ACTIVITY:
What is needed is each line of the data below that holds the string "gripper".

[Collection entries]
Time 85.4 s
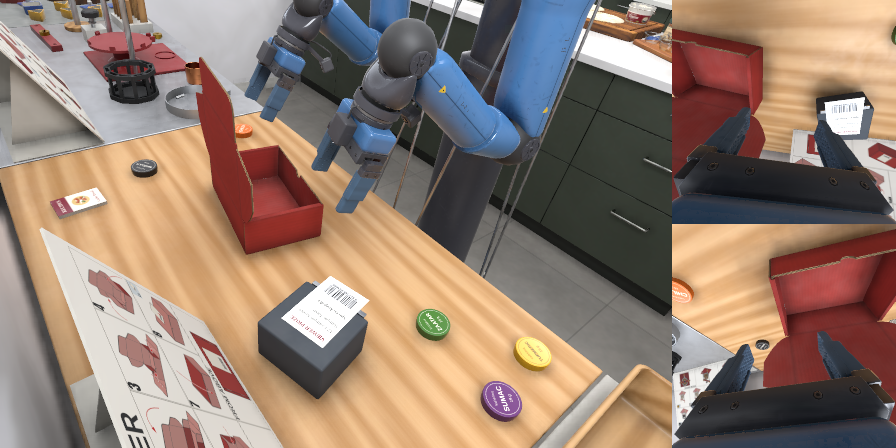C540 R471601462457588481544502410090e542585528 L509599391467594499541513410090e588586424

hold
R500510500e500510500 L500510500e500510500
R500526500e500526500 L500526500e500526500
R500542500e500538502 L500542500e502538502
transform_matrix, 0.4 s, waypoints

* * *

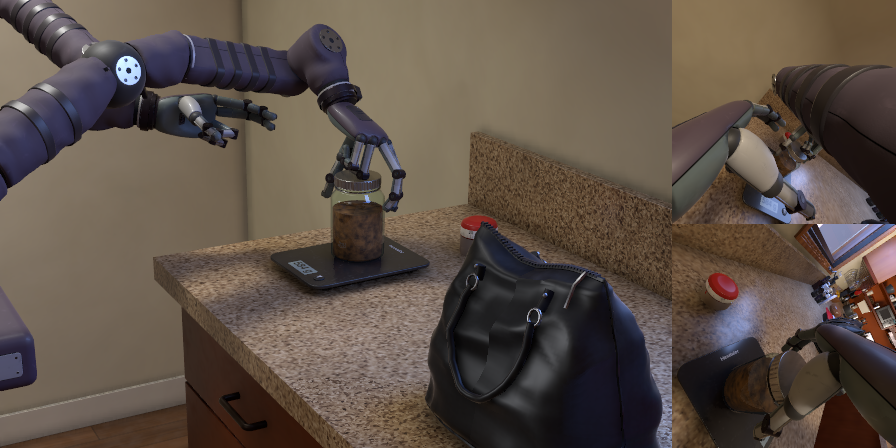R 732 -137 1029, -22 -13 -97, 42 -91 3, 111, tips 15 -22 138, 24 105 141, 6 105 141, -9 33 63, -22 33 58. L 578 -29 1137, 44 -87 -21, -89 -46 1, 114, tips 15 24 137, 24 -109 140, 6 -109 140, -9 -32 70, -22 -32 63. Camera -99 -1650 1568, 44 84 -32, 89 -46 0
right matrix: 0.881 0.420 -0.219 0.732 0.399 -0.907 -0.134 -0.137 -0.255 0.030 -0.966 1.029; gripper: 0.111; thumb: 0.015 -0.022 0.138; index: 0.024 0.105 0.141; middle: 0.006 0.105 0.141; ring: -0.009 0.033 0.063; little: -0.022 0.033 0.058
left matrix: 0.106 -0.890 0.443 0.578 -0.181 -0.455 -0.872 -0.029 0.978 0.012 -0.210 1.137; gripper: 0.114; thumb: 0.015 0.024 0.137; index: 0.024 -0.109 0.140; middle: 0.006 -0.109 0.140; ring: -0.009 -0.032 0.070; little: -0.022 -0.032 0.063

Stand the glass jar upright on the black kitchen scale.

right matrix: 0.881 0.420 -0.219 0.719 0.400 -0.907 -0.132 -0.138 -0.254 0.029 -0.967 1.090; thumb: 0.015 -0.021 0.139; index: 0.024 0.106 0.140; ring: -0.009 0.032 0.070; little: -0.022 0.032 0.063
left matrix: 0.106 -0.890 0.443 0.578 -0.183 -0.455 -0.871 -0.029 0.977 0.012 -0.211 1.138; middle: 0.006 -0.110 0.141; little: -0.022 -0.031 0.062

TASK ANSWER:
right matrix: 0.881 0.420 -0.219 0.732 0.399 -0.907 -0.134 -0.137 -0.255 0.030 -0.966 1.029; gripper: 0.111; thumb: 0.015 -0.022 0.138; index: 0.024 0.105 0.141; middle: 0.006 0.105 0.141; ring: -0.009 0.033 0.063; little: -0.022 0.033 0.058
left matrix: 0.106 -0.890 0.443 0.578 -0.181 -0.455 -0.872 -0.029 0.978 0.012 -0.210 1.137; gripper: 0.114; thumb: 0.015 0.024 0.137; index: 0.024 -0.109 0.140; middle: 0.006 -0.109 0.140; ring: -0.009 -0.032 0.070; little: -0.022 -0.032 0.063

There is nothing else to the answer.